On the set, Costa-Gavras places a lot of trust and autonomy on his team. It's a practical, flexible approach that begins in preproduction. "I like to first explain to everybody what I'm doing and I like to tell them, 'You are my collaborators,'" he explains. "I think the first and most important collaborators for the director are the actors. It's the actors who bring the story to the audience. But everybody is a collaborator to whom I give my best. I don't like to direct with screaming or big authority. I like to be friendly."

It's the director's profound empathy for individuals trapped in circumstances beyond their control that most often identifies his films. That those circumstances are often political almost seems a secondary concern. How the characters relate to each other, and the bond Costa-Gavras forges with the actors who play them, are at the heart of his movies. For instance, preparing to make Mad City (1997), John Travolta was set to play a journalist who intervenes when a museum security guard takes patrons hostage after losing his job. It wasn't until after a reading, over lunch, that Travolta dropped a bombshell: "I'd like to play the other role," he said. Costa-Gavras was stunned. "I said, 'John, it's a completely different role. It's got nothing to do with what you've done up until now.' But he said, 'I'd like to do it.' It was amazing because I started to think completely differently about the film."

At 76, Costa-Gavras remains very much a working director and recently won the top prize at the City of Lights/City of Angels French film festival in Los Angeles for Eden Is West, his first comedy. Since 2007 he has also served a second term as president of the very same Cinémathèque Française he credits with inspiring him to become a director, a job he previously held from 1982 to 1987. No surprise, then, that he sees the film business from an international perspective. "If I were in Greece, I would never have been able to make the movies I've made," he says. "And I think the same thing for the United States; if I had been a Hollywood director, I would have done other movies. I believe because of my past, because of my French culture, because of the way the French society makes movies, I was able to do those movies."

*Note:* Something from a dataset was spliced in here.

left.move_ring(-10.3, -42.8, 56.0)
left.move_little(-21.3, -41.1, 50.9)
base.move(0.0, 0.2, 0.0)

But would he be able to make those same movies today? He isn't so sure. "Not long ago I was speaking with Sean Daniel, who supervised Missing for Universal, and we talked about how it would be impossible to make that film today because the majors have changed politically. There are no more people willing to take chances. Some good things are happening because more countries are trying to have their own cinema, but today there aren't so many great movies being made as before."

At the same time, Costa-Gavras is hopeful about the opportunity digital cameras offers young filmmakers to develop their talent, even if he isn't quite ready to take the digital leap himself. "Not yet. Maybe on the next one," he chuckles. "You know, every time you have a new system, a change in technology, everything else changes. The economics change and the aesthetics change. Today with digital, this is the biggest change we've ever had in the history of cinema. It is a real revolution." And creating a revolution is something Costa-Gavras knows about.